Em 1955, ano de fundação da Revista Brasiliense, percebe-se que o ponto de vista
teórico e prático entre Caio Prado e o PCB já eram bem divergentes. Ao tentar compreender
as particularidades brasileiras, Caio Prado se afastou do PCB e aproximou-se de muitos
autores não-marxistas. Caio Prado afasta-se do PCB ao elaborar uma explicação do Brasil
com base na nossa experiência histórica-social. O autor demonstrou uma inacreditável
autonomia intelectual de 1933 a 1966 representando o seu pensamento uma transição do
dogmatismo marxista-leninista ao marxismo teórico (RICUPERO, 2000, p. 200). Não se
deixou dominar pela interpretação oficial marxista entre 1930 e 1940, desvinculando-se do
Modelo Democrático-Burguês.
Enquanto Caio Prado talvez possuísse uma orientação teórica própria, o Modelo
Democrático-Burguês apoiado pelo PCB seguia a orientação de Lênin e da III Internacional
49
(REIS, 1999). Caio Prado rejeitava a análise de ambos referente ao passado brasileiro e o
projeto revolucionário. A hipótese de Mantega em A Economia Política Brasileira é que Caio
Prado se identifica mais com as ideias da IV Internacional, mesmo que sem se vincular
ortodoxamente a elas.
Veremos à diante a negação de Caio Prado ao feudalismo no Brasil e à revolução
democrático-burguesa, quando o mesmo defende um sub-capitalismo e uma revolução
permanente, resultando o socialismo (REIS, 1999).
Para a instauração do socialismo, Caio Prado defendia que não havia a necessidade de
uma transição para o sistema capitalista, já que para o mesmo o Brasil fora sempre capitalista.
Ele foi o precursor da reflexão marxista que busca entender o caráter não
clássico da constituição do capitalismo no Brasil.Seu objeto de reflexão e
pesquisa é a "especificidade" do tempo histórico brasileiro, que pode ser
conhecida à luz do marxismo desde que se evite repetições teóricas
mecânicas e inadequadas à realidade brasileira (REIS, 1999).
Tem-se assim, conhecimento suficiente para discutirmos o Modelo Democrático-
Burguês e o Modelo de Subdesenvolvimento, que enfatizam as principais diferenças de Caio
Prado em relação ao modelo baseado em preceitos marxistas.

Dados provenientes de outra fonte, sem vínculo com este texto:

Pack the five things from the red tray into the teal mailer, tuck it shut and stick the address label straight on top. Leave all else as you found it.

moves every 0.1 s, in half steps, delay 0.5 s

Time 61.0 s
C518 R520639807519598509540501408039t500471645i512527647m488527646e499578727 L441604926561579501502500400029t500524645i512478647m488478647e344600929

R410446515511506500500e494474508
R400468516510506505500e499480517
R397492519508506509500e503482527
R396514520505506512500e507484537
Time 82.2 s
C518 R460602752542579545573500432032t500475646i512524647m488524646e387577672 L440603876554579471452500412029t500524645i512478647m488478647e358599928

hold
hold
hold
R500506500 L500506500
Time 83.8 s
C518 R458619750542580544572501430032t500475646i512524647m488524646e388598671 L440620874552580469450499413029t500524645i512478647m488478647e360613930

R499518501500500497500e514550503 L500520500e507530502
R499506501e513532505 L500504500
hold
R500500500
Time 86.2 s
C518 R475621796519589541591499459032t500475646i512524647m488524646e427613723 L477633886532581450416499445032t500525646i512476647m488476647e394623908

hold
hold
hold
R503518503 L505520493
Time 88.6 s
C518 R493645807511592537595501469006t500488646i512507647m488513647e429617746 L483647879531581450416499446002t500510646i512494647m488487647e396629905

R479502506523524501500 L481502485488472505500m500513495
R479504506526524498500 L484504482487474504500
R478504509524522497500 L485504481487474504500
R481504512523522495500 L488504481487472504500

3.3.4 O Modelo Democrático-Burguês e o Modelo de Subdesenvolvimento Capitalista
Discutiremos nesta seção o Modelo Democrático- Burguês e o Modelo de
Subdesenvolvimento Capitalista. Vale ressaltar que ao tratar dessas duas correntes, perceber-
se-á que Caio Prado Júnior, mesmo sendo marxista, não apoiou a esquerda marxista
idealizadora do Modelo Democrático-Burguês.
Caio Prado foi contra a ideia democrático-burguesa de que o Brasil não havia atingido
o capitalismo, afirmando que essa tese era uma cópia das explicações dadas aos países
europeus, reforçando seu argumento de o que se tinha em países como o Brasil, era apenas
uma transposição de ideias prontas de países que não contemplavam características periféricas
e atrasadas.
O Modelo Democrático- Burguês, apoiado pela esquerda marxista, sofreu várias
críticas a partir dos anos 60. A própria esquerda marxista questionava os argumentos desse
modelo que defendia que o Brasil tinha desde sua colonização relações de produção
50
semifeudais e a transformação necessária no país aconteceria através de uma revolução
democrático-burguesa (MANTEGA, 1987).
E a grande questão que se colocava no cenário teórico brasileiro de então era
saber a quem cabia a responsabilidade pelo fracasso ou pelas dificuldades do
desenvolvimento sócio-econômico da nação brasileira (MANTEGA, 1987,
p. 210).
O Modelo Democrático-Burguês culpava os latifundiários e as classes pré-capitalistas
pelo fracasso do desenvolvimento brasileiro. Já o Modelo de Subdesenvolvimento Capitalista
interpretava o Brasil como fruto da expansão capitalista mundial, deixando de lado o
argumento de que desde o início o país se encontrava em um sistema feudal, defendendo que
o grande problema brasileiro era a exploração capitalista imperialista sofrida pelo país, o
então subdesenvolvimento capitalista. Assim, não havia uma ausência do capitalismo no
Brasil, mas sim uma dependência para sua expansão.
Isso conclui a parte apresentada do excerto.